Thursday, June 12, 2014

Father's Day--A Time to Remember

 photo by unciepal/ flickr
We gathered from all over. We came to say goodbye to an old friend. For three years he had suffered and struggled. And now that his battle was finally over we gathered for his funeral.

The little church where he worshipped was packed with friends and loved ones. In the middle of the service his red-headed son moved to the pulpit. He took from his inside pocket a folded piece of paper, unfolded it, and began to read. "Man, he said, "would my father get a kick out of this. Me standing in a pulpit..."

The son told us that on the day he left home for the service twenty years ago, his father handed him a brand new briefcase. Inside was a handwritten note that read: "Dear Son, I wish you Godspeed. Always remember God's grace is sufficient. Love, Daddy."

Only as his father lay dying did the Father confess to his son that the day he left home had been the hardest day of his life. He told him that he was so upset that he couldn't go to work--and he never missed work. The boy confessed that he had cried all the way home to California.

But on that day of saying good-bye the son remembered a gift and a note. He remembered that his father loved him wherever he went and whatever he did. He also remembered that benediction the father had tucked away in his new briefcase. "God's grace is sufficient."

The tall handsome man standing behind the pulpit reminded all of us that gathered for the funeral that he had found his father's words to be true. He told us there had been hard times and disappointments, heartbreak and dead-end streets. But he reminded us that his father's words kept coming back when he most needed them: "God's grace is sufficient." The boy had stitched these words into his own life's experiences and found them to be true.

I have often wondered what words I have given my own two redheads. What father-to-child advice have I indirectly, and sometimes, directly given along the way?

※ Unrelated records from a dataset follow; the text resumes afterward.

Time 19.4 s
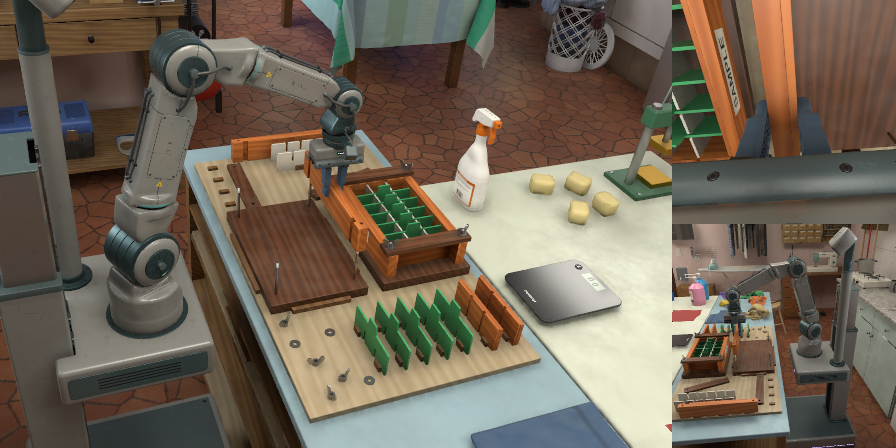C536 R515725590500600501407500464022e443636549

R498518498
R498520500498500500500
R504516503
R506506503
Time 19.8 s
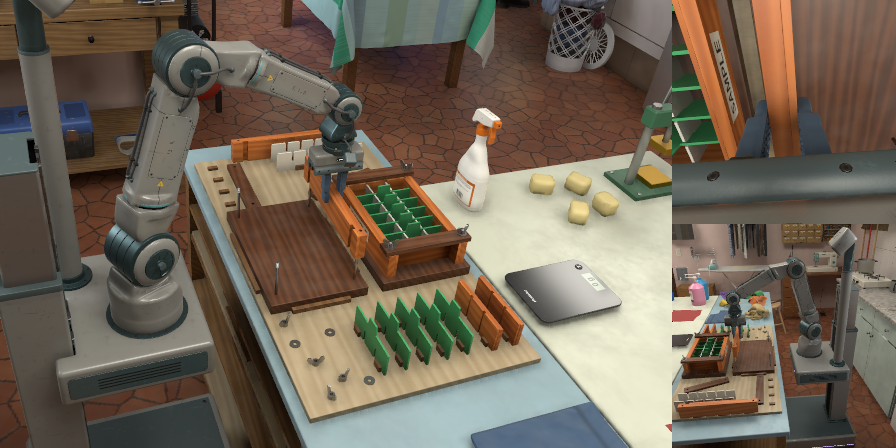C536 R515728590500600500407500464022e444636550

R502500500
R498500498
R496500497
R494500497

Despite my failures as a father, I hope they know they are loved with a fierce love that I will carry all the way to the end. I hope they know how very proud I am of who they are. I hope they know the great joy they have brought me. A joy I cannot even imagine being without.  And I hope they also know there is embedded at the heart of life itself a grace that is not only amazing, as the old song goes. But that same grace will be sufficient at every turn. On this Father's Day--this is my hope.